The quarter did not include new regulatory approvals. However, Tenax highlighted expanded intellectual property protection, specifically a new Canadian patent covering levosimendan and its key metabolites for PH-HFpEF, which will extend exclusivity through 2040. This strengthens the company’s competitive positioning as it advances toward potential commercial milestones in future years.

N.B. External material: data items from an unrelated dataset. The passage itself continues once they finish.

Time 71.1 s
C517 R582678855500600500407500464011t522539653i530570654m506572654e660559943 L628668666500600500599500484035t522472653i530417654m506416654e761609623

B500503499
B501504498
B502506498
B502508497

No new clinical or regulatory milestones were announced for other pipeline candidates, such as imatinib, which remain early-stage within the company’s research pipeline. There was also no mention of new business partnerships, product launches, or commercial revenues, as Tenax continues to operate as a pre-commercial research and development company without marketed products. The company did expand its clinical and operations leadership, adding talent in trial management and safety monitoring to support future program execution.
Looking Ahead
Management’s commentary reiterated the company’s plan to initiate the LEVEL-2 global Phase 3 trial for oral levosimendan in 2025, with full enrollment in the current LEVEL study targeted for the first half of 2026. The next major milestones will be the completion of patient recruitment and the eventual release of topline efficacy and safety data, expected in the second half of 2026. These milestones are critical for pursuing eventual regulatory submissions in the United States and abroad. No new quantifiable financial outlook or full-year guidance was provided for future quarters.
Tenax Therapeutics does not currently pay a dividend.
Revenue and net income presented using U.S. generally accepted accounting principles (GAAP) unless otherwise noted.